From that moment Yasojiru Ozu's life coincides with his work. Only the death of his father in 1934 appears to play an emotional role, but it worked long in the distant capital Ozu only joined in 1923. He lived mostly with his mother to death of it in 1962. We know of no female relationship, despite a brief affair with a geisha and a marriage proposal made to an actress ... It will also work with practically all his life (with the exception of three films in the last period) for the same studio, the idea of changing the employer who apparently never touched. Its only characteristic also shared by his screenwriter Noda, is a penchant for alcohol. On the last day of writing the script for Tokyo Story, this is his diary entry: "Done. 103 days , 43 bottles of sake. "

After being a director of several comedies, especially ludicrous is the late 20's he can make films that he considers more personal ( I graduated, but ... and The Life of an office worker ), closer to its aspirations and "shomin-geki" dark side of his earlier comedies.

The global economic crisis allows him, with his scriptwriter Noda, pushing in this direction with films such as The Choir Tokyo (1931) and Tokyo Kids (1931), descriptions ironic painful situations (unemployment, submission to the boss). It was at this period that systematized a stylistic characteristics of cinema of Ozu, the low position of the camera (up to tatami ", it was wont to say).

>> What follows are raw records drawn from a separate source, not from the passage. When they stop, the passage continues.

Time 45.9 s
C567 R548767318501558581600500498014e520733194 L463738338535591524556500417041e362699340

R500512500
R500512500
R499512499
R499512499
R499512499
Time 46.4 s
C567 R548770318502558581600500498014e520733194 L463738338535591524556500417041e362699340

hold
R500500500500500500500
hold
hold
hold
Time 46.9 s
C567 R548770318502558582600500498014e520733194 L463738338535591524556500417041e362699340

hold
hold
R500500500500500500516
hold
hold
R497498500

Having long resisted talking cinema, Ozu achieves An only son (1936), one of his darkest films: a complete misunderstanding between mother and son. Her work is tinged with more of that tone in the cultural tradition known as the Japanese "mono no aware", derived from Zen Buddhism, meaning both celebration and the renunciation of worldly things, a kind of serene sadness. After spending two years in the army in China, as a result of censorship, Ozu made films conform to the ideology of national unity without slipping into propaganda, as He was a father . (1942). After the war and six years of inactivity, it is, after 1949, with films like Late Spring (1949) or early Summer (1951) he found his fame and writer Noda. It becomes a filmmaker confirmed his country and cover price. It was in 1959 the first filmmaker to come to the National Academy of Fine Arts. This earned him then to be considered by the younger generation of Japanese cinema as a filmmaker academic, reactionary and conformist.

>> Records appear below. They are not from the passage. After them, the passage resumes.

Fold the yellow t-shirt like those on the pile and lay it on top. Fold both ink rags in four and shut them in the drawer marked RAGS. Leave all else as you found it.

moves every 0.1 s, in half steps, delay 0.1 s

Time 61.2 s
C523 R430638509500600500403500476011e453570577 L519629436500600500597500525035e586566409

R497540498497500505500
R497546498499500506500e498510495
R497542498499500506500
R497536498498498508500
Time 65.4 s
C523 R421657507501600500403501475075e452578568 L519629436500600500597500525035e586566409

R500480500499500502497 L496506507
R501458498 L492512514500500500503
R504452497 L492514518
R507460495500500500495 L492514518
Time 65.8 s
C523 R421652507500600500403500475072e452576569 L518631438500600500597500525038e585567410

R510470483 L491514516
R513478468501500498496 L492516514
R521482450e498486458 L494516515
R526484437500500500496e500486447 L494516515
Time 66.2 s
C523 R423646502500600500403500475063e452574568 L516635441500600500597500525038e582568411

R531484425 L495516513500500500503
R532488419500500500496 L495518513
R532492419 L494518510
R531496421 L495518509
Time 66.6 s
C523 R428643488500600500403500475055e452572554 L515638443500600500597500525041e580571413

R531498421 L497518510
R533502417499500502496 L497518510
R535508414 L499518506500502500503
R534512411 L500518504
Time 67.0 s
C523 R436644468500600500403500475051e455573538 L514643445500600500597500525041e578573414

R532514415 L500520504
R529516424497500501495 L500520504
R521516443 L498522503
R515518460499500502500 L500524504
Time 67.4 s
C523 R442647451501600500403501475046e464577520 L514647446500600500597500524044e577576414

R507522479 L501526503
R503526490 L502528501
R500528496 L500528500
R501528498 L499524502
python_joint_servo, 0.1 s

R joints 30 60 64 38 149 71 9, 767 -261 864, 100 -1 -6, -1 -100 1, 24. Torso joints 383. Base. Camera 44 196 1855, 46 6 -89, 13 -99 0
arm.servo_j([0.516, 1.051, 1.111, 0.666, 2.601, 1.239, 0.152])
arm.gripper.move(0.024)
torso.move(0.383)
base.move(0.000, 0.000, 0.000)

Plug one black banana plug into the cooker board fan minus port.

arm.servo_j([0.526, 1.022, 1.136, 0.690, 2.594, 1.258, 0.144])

In early 1963, just months after completing his fifty-third film, The Taste of Sake , Yasujiro Ozu felt the first attacks of lung cancer will win on Dec. 12, the day his sixtieth birthday.


[Wikipedia] His tomb is inscribed with the single character 无 "mu" (Pronounced soft), a Chinese philosophical term that is usually translated as "nothingness", "vacuum".

careful though not to see the negative west of absence, disappearance, but rather a more positive direction East, which is the idea of becoming one with the universe, to blend into our surroundings . Indeed difficult to imagine a man so humanistic so enamored of life for eternity on a negative symbol on his headstone.